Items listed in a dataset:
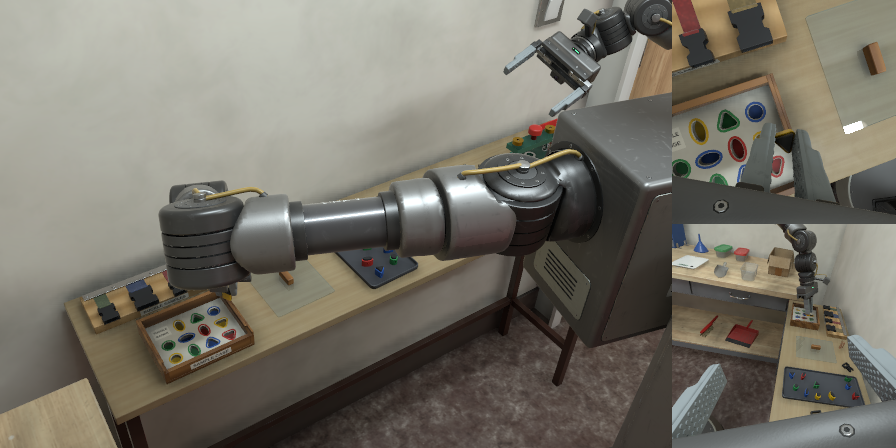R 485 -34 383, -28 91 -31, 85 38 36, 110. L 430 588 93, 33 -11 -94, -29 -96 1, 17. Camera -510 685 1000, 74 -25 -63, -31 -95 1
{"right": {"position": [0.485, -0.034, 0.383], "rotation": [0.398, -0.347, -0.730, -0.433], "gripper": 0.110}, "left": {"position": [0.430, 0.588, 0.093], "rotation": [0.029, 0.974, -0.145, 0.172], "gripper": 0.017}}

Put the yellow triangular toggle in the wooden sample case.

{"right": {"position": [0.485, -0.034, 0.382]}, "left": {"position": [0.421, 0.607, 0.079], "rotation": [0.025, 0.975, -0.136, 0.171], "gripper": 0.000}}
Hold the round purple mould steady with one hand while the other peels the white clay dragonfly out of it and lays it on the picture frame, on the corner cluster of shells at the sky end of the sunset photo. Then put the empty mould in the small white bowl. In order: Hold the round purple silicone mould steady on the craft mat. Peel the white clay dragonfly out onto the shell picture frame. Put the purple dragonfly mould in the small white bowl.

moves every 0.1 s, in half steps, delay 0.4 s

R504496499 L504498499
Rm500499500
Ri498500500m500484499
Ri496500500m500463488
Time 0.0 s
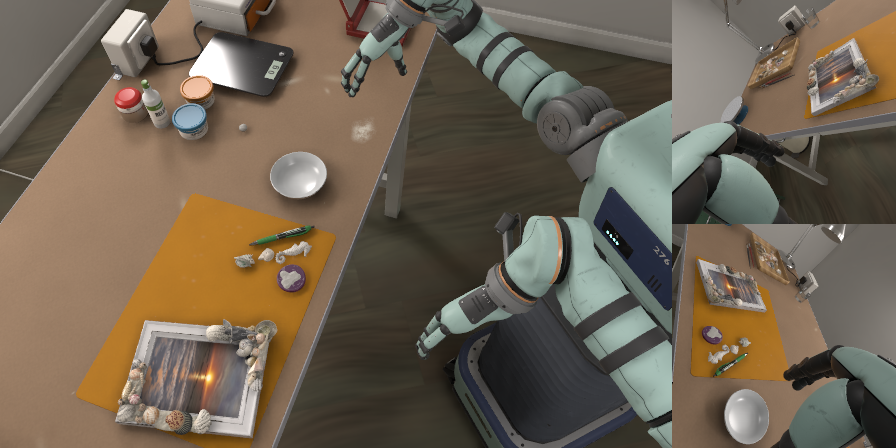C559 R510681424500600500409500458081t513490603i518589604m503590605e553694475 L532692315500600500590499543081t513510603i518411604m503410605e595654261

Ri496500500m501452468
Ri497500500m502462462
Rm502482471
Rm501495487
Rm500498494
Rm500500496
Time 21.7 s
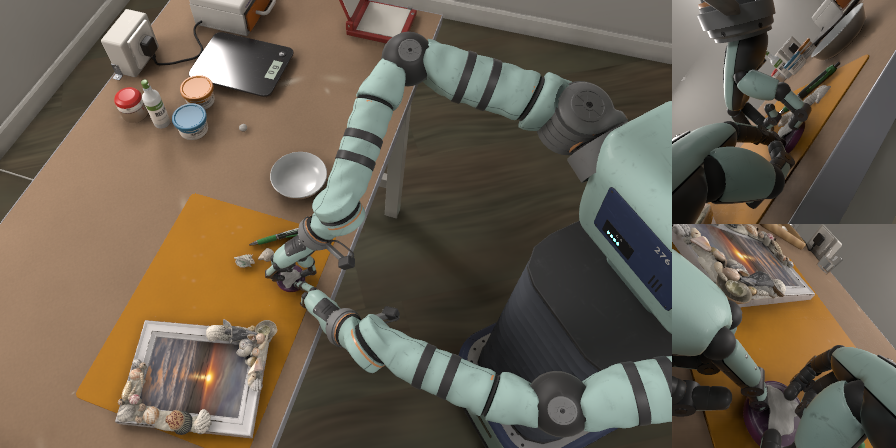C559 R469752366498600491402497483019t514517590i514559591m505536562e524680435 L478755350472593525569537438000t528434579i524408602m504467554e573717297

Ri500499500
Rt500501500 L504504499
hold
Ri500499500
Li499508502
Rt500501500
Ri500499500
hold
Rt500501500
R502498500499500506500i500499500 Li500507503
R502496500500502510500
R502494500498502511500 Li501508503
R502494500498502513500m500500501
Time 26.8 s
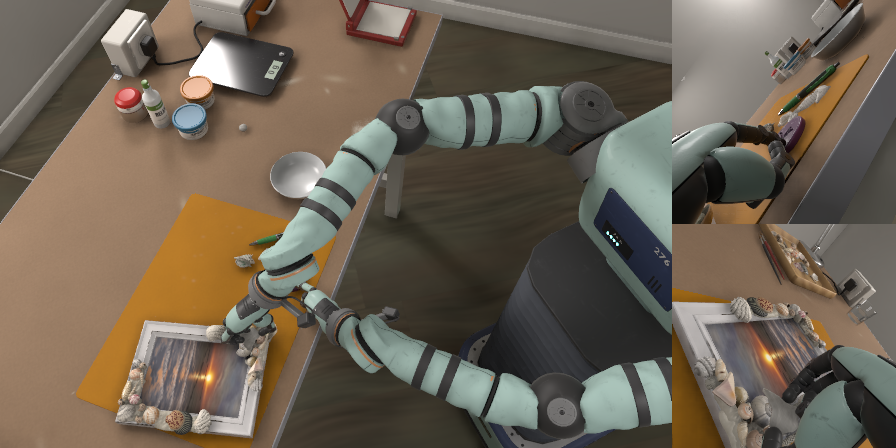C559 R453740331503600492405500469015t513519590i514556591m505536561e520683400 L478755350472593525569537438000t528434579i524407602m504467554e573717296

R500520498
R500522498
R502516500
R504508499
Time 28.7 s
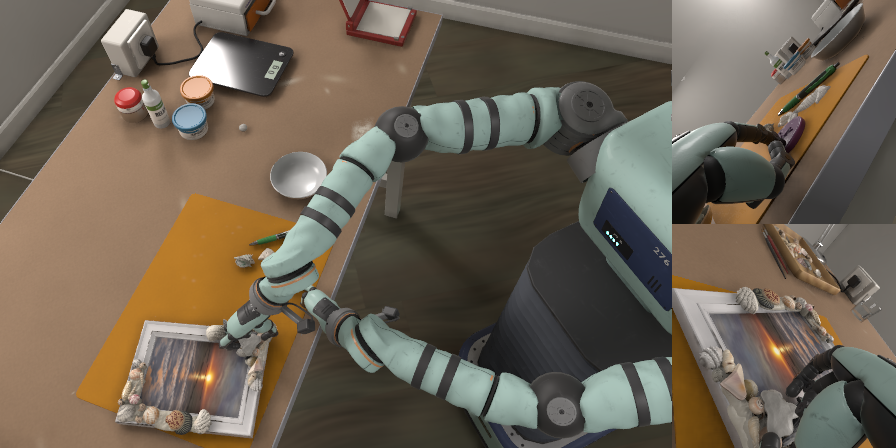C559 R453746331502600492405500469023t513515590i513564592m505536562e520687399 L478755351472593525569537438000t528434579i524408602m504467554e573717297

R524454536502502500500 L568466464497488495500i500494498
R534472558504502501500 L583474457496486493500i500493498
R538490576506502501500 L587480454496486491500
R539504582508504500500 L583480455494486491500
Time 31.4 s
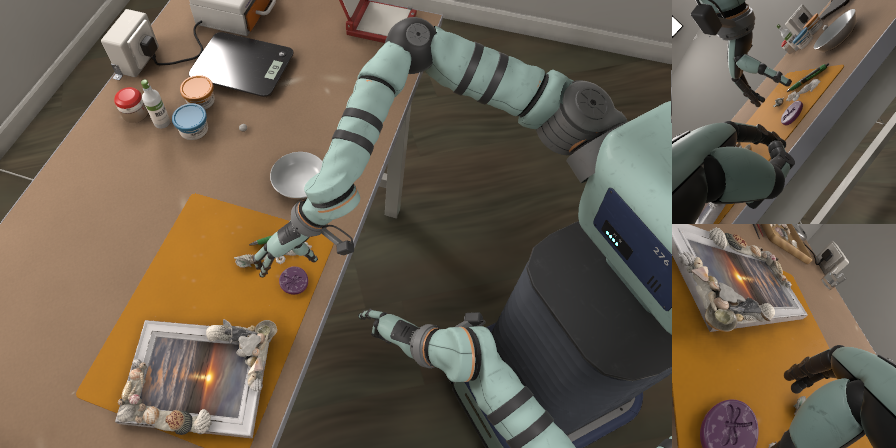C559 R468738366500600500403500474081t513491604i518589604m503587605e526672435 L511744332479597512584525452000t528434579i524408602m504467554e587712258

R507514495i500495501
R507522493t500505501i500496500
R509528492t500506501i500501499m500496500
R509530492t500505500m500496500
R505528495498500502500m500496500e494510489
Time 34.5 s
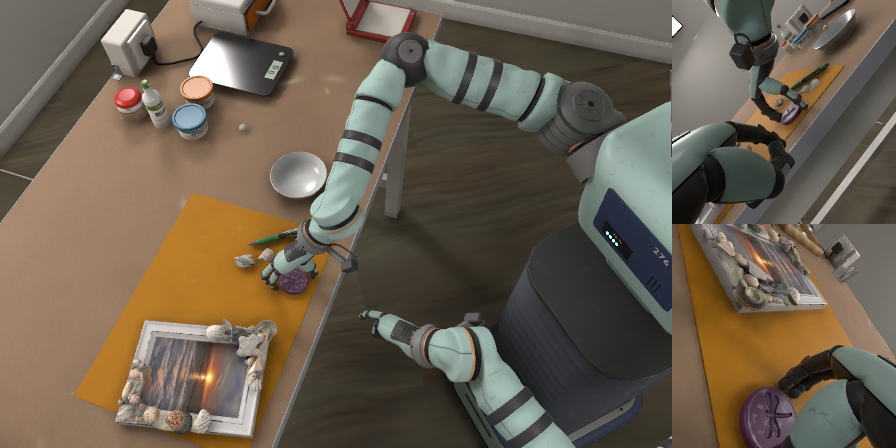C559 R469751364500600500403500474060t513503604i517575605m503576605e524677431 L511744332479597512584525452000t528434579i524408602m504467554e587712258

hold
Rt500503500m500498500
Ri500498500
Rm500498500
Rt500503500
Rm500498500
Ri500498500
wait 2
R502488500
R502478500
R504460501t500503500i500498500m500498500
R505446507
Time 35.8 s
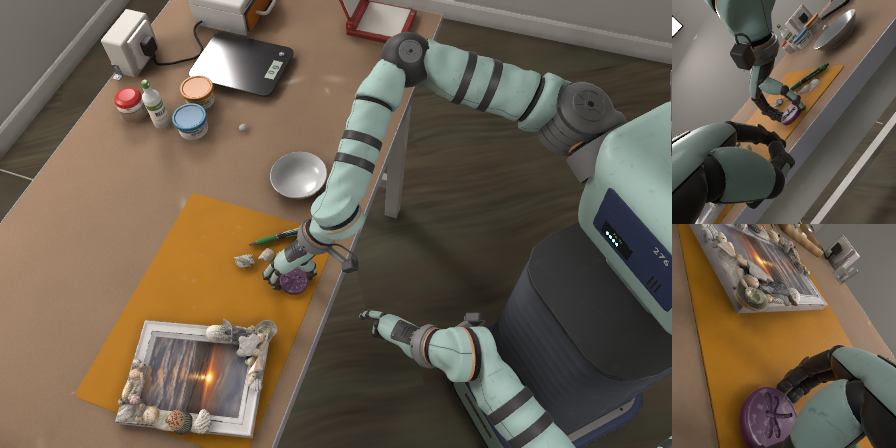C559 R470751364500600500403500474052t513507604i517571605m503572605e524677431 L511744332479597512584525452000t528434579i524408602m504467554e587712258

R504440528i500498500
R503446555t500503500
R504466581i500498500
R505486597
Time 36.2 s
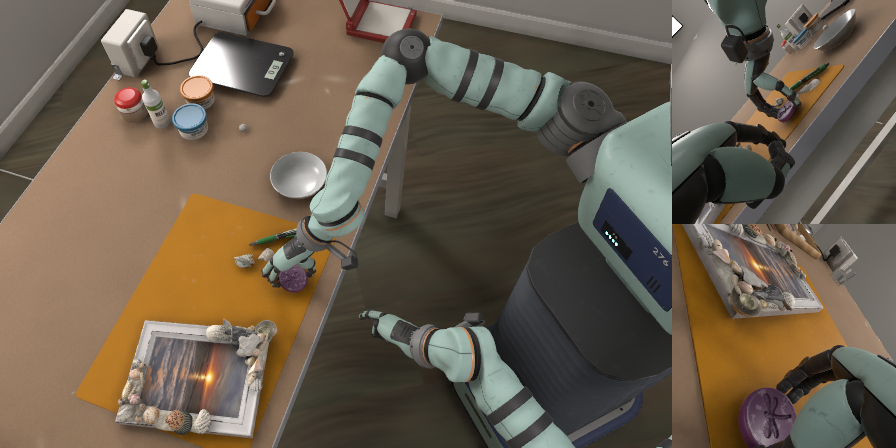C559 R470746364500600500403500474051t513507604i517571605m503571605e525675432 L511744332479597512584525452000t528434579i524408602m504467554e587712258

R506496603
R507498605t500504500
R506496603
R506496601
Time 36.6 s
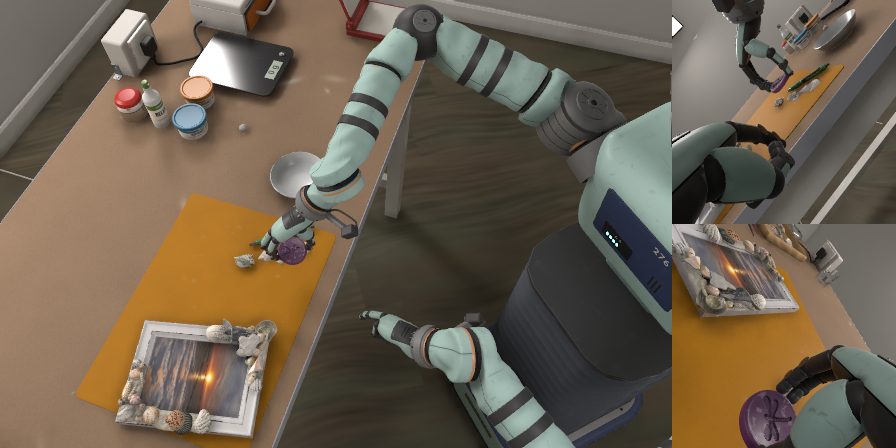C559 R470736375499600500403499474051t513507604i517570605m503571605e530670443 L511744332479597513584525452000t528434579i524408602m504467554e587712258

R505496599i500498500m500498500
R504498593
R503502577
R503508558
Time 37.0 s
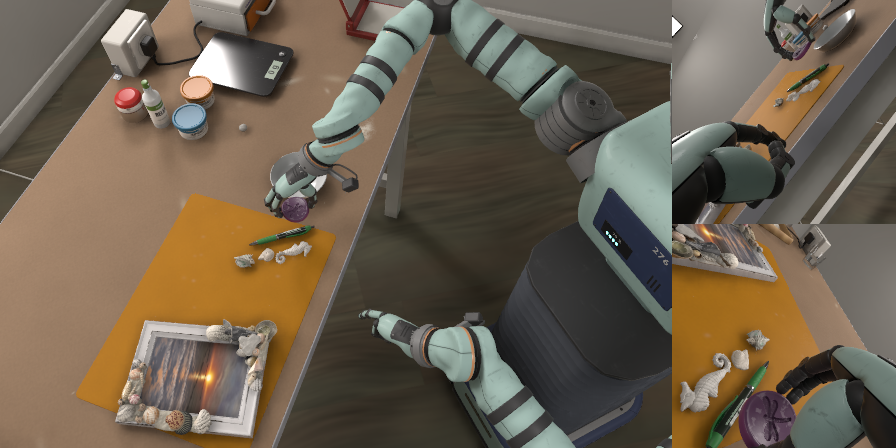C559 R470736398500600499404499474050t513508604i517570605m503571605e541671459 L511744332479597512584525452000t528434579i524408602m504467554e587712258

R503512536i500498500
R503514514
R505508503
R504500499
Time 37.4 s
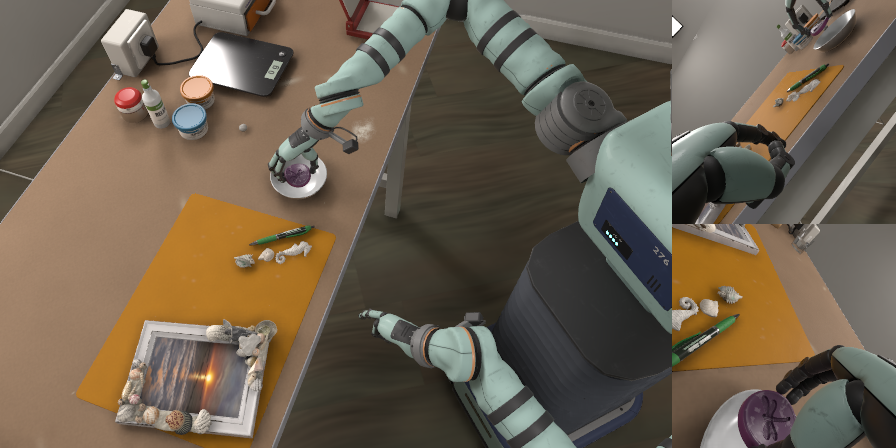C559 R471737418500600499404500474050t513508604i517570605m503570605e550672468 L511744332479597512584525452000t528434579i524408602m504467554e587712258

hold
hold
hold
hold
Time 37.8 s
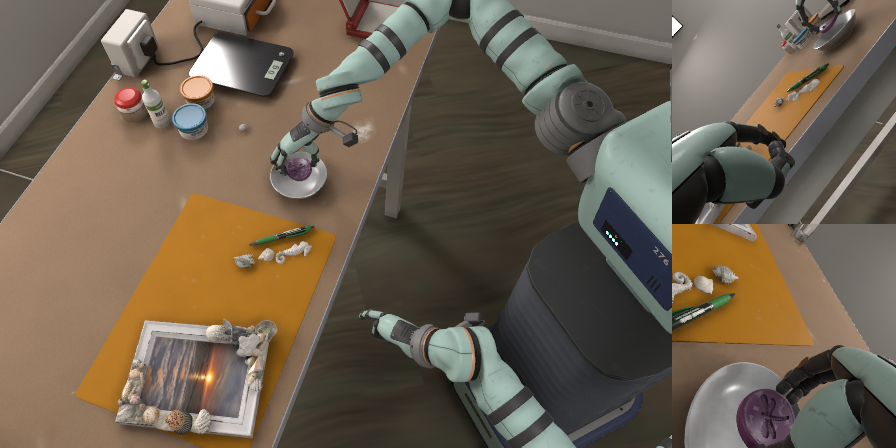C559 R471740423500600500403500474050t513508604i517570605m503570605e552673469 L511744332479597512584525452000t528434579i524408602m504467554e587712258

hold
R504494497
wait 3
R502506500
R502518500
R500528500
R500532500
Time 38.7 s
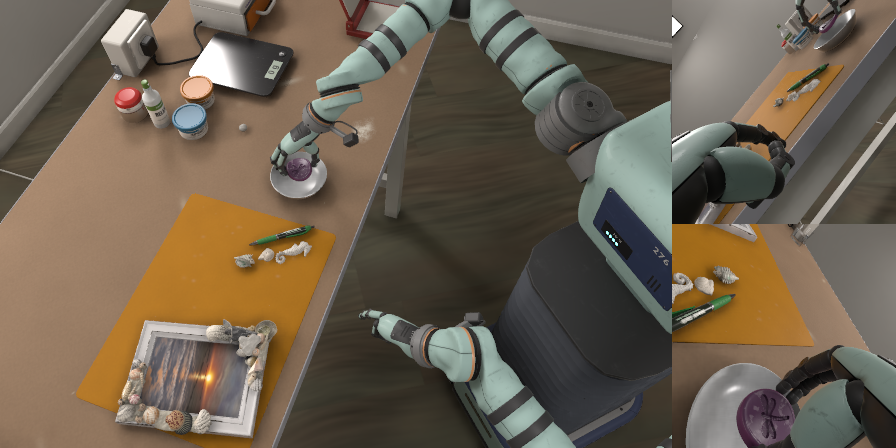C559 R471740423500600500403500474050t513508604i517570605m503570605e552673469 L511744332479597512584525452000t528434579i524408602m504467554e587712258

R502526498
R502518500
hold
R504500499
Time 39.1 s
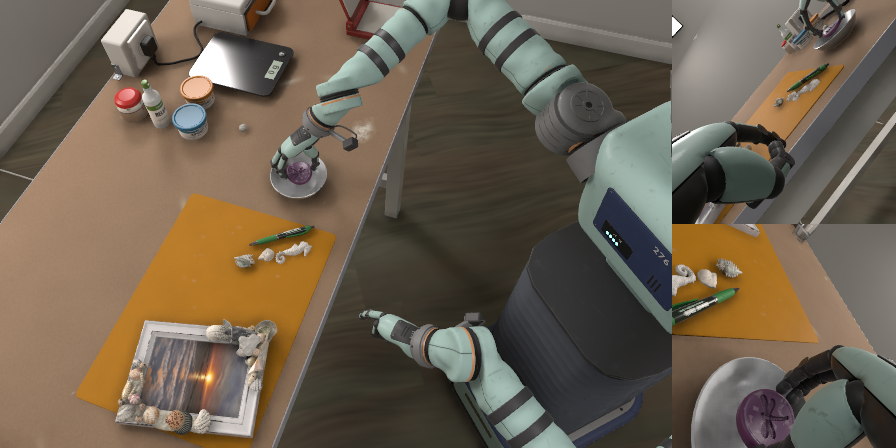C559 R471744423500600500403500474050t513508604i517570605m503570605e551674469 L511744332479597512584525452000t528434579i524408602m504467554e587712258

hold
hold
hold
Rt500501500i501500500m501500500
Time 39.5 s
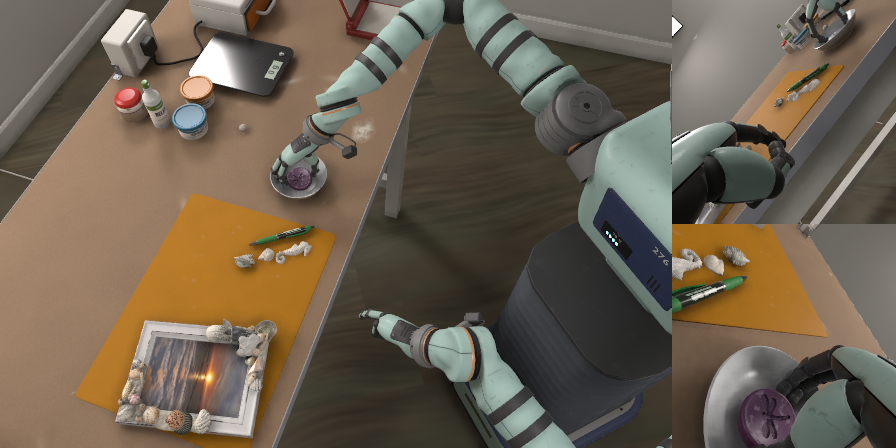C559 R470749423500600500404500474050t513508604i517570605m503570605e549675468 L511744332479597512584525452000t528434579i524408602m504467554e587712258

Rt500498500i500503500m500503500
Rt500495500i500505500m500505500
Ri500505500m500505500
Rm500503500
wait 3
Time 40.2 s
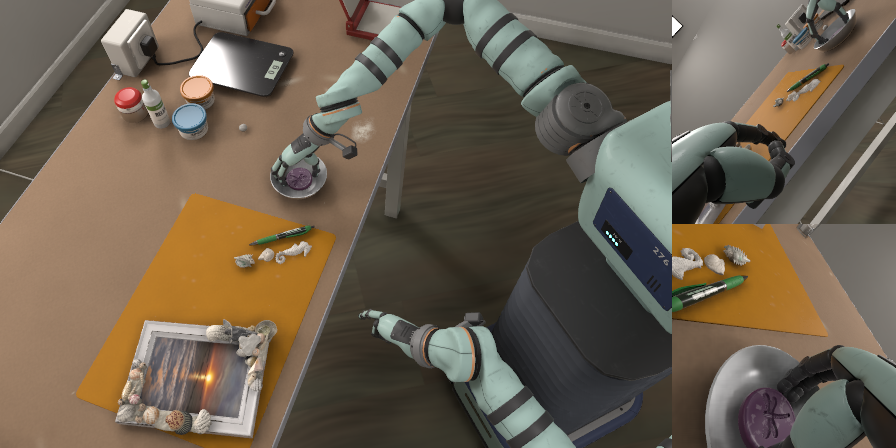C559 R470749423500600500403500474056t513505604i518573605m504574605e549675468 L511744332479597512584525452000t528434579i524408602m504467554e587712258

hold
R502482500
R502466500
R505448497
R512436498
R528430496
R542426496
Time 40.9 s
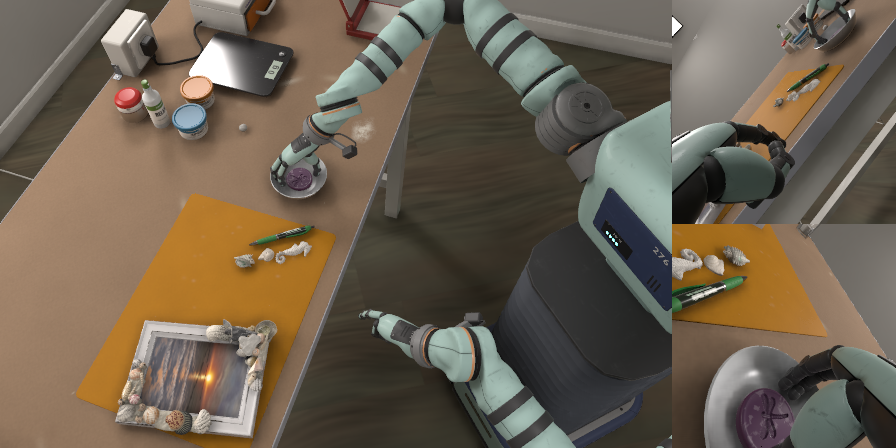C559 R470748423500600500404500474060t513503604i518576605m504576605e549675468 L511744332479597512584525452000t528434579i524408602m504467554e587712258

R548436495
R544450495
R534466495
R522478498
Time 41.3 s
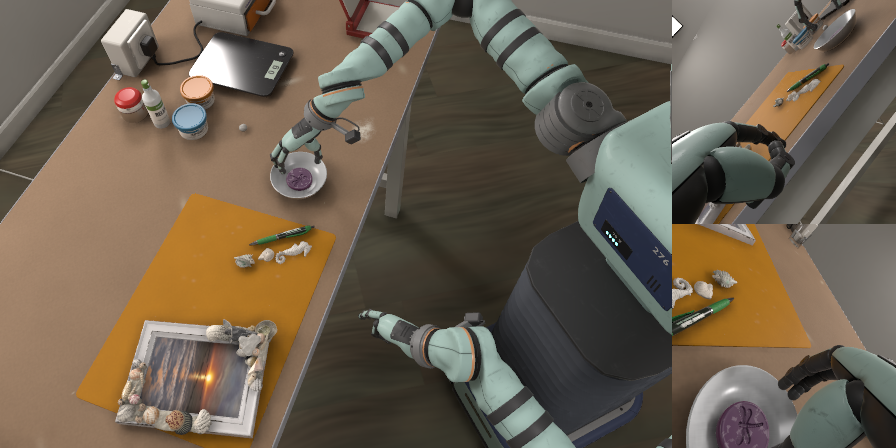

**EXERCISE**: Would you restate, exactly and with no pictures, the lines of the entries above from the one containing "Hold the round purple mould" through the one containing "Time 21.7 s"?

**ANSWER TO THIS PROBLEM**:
Hold the round purple mould steady with one hand while the other peels the white clay dragonfly out of it and lays it on the picture frame, on the corner cluster of shells at the sky end of the sunset photo. Then put the empty mould in the small white bowl. In order: Hold the round purple silicone mould steady on the craft mat. Peel the white clay dragonfly out onto the shell picture frame. Put the purple dragonfly mould in the small white bowl.

moves every 0.1 s, in half steps, delay 0.4 s

R504496499 L504498499
Rm500499500
Ri498500500m500484499
Ri496500500m500463488
Time 0.0 s
C559 R510681424500600500409500458081t513490603i518589604m503590605e553694475 L532692315500600500590499543081t513510603i518411604m503410605e595654261

Ri496500500m501452468
Ri497500500m502462462
Rm502482471
Rm501495487
Rm500498494
Rm500500496
Time 21.7 s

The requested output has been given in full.